Geoffrey Njoku, UNICEF’s communication specialist, said the importance of the workshop is to bring the issue of MTCT of HIV to the front burner.
Mr Njoku said that while other aspects of HIV cases and transmission are widely reported across various media, the elimination of MTCT is highly important.
He called on journalists to continue to press on these issues to ensure that babies are delivered with a reduced risk of contracting the virus.
Mr Ijaodola said a large number of these babies contracted the virus because their mothers failed to access health facilities for ante-natal care.
He explained that some of them also ended up delivering at home or other birthing locations instead of approved health centres.
He said the ministry of health is collaborating with partners to identify key stakeholders who focus on encouraging women.
He noted that these stakeholders work together with the ministry to ensure women present their babies at facilities to undergo HIV testing at birth, and after six weeks for a retest of both positive and negative newborns.
He said the government is highly interested in the global drive for the elimination of Mother-to-Child Transmission.

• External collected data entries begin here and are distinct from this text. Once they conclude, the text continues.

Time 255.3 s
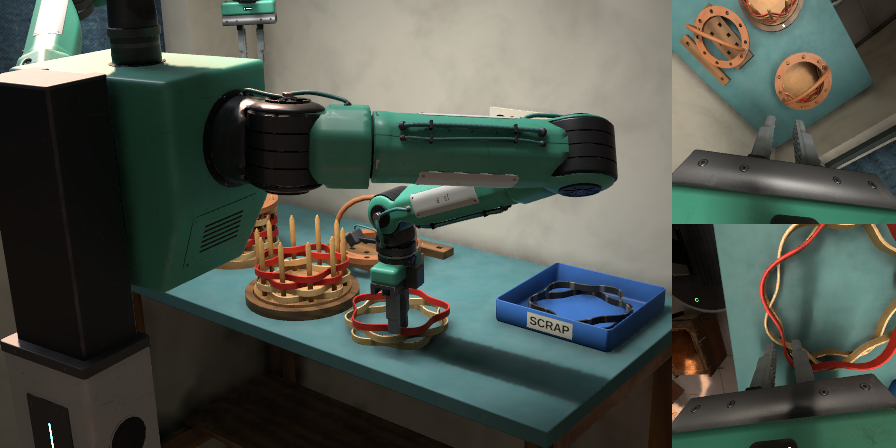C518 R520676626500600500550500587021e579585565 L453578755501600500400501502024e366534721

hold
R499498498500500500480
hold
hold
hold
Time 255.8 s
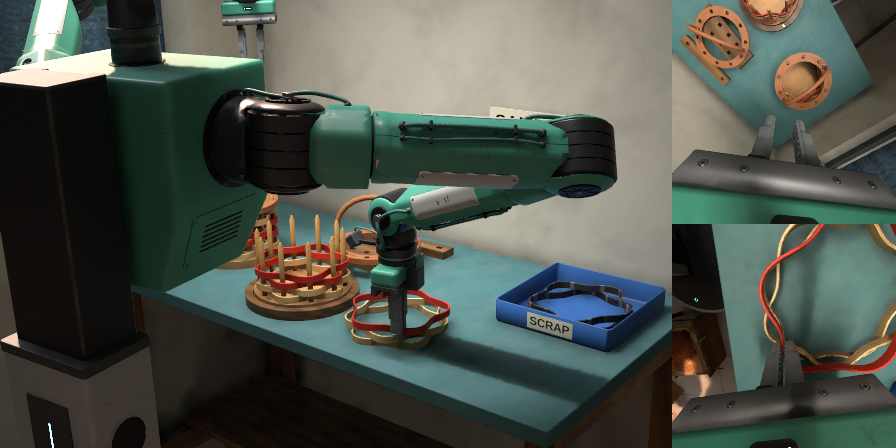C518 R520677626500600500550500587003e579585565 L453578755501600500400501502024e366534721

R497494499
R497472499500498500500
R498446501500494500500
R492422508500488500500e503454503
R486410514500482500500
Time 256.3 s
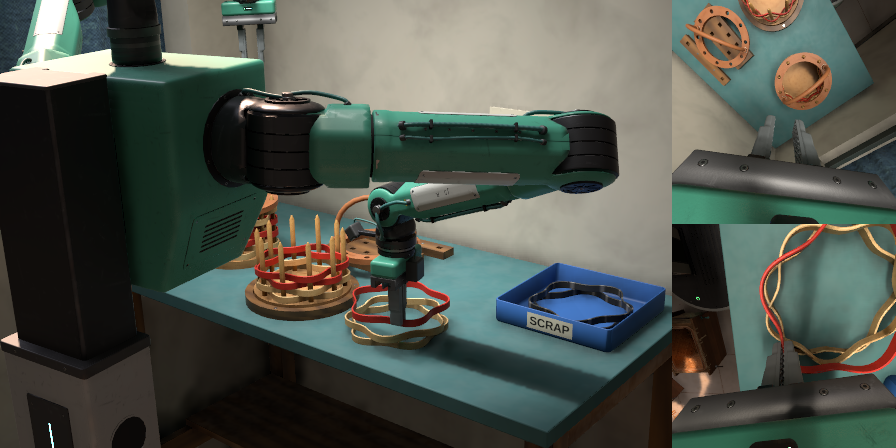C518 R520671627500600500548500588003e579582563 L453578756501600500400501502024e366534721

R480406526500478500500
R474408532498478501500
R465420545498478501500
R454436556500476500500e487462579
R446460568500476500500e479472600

He said: “What determines the health of every nation is how they take care of their women and children. And the joy of every mother is that her baby comes out clean devoid of any infection, HIV inclusive.
“That is the vision and that is what we are trying to do. Some countries have been able to do it. In fact, from what I heard, Uganda is on the second level of validation.”

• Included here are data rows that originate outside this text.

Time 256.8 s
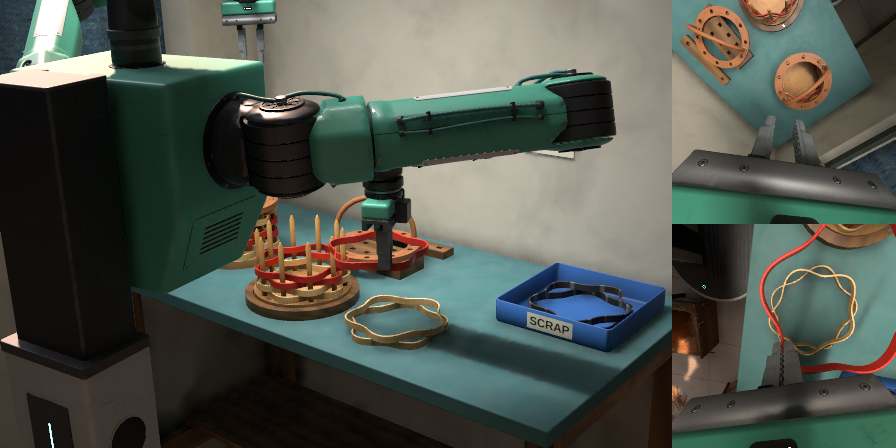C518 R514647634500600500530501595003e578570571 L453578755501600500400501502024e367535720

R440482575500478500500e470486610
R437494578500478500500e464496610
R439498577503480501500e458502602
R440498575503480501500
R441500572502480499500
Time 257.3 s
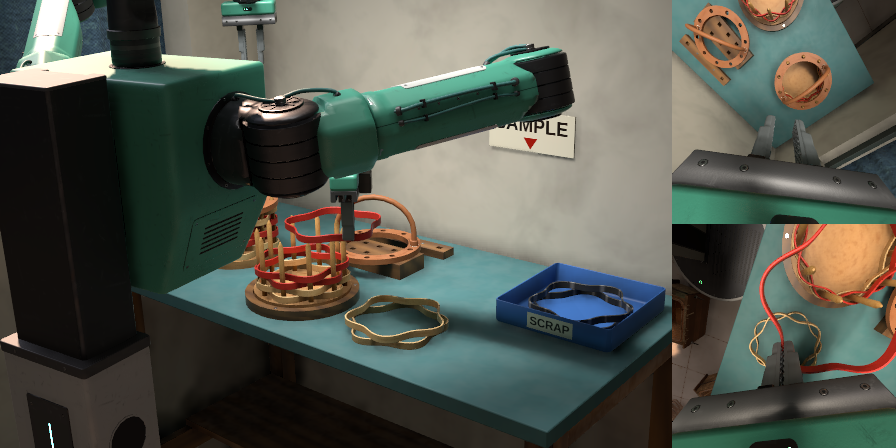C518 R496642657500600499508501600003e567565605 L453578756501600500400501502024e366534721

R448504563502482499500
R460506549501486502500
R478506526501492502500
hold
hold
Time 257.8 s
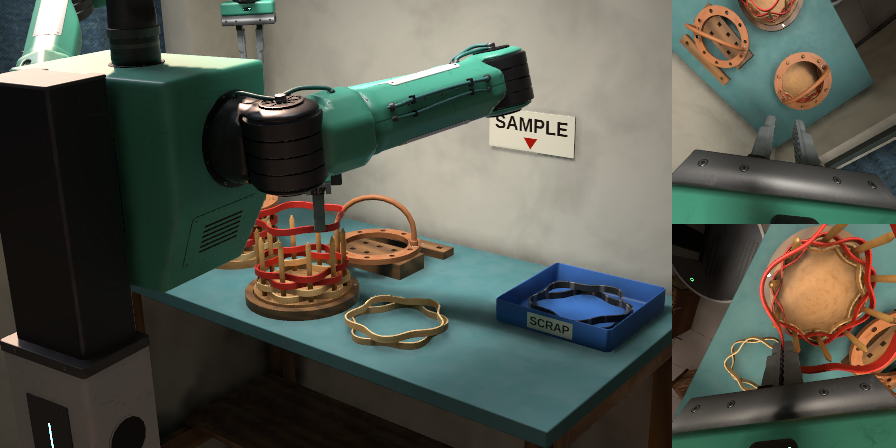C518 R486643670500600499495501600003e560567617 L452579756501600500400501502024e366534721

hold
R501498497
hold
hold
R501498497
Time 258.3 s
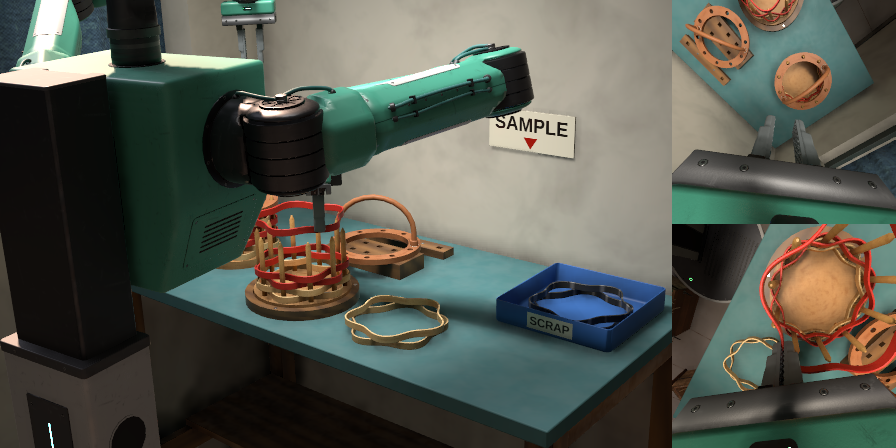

“By the time they finish the second and the third level, Uganda is going to be the first African country that can say they have been able to eliminate mother-to-child transmission.”
Mr Ijaodola said while some babies might not exhibit symptoms of HIV infection until after four years of their life, there is need to activate a scale-up of the plans on ground to capture a longer period of children’s lives.
He noted that some of these activities where the children could be captured and retested for the virus include during immunisation, nutrition visits and when they are taken to facilities for different service delivery.
The official said to meet up with the global target, the National Strategic Plan mandates 95 per cent of all HIV positive pregnant and breastfeeding mothers receive antiretroviral therapy; 95 per cent of all HIV-exposed infants receive antiretroviral prophylaxis and 95 per cent of all HIV-exposed infants have early infant diagnosis within 6-8 weeks of birth.
He said there are some challenges hindering the drive to eliminate mother-to-child transmission of HIV in Nigeria including poor access to formal public health facilities.
He said only about a third of pregnant women in Nigeria are able to access PMTCT services.
He listed other challenges to include failure of states to respond to the provision of adequate funding for PMTCT programme activities, ineligible improvement of ante-natal care and facility delivery uptake, low paediatric HIV case identification, and poor linkage to care and treatment for children living with HIV.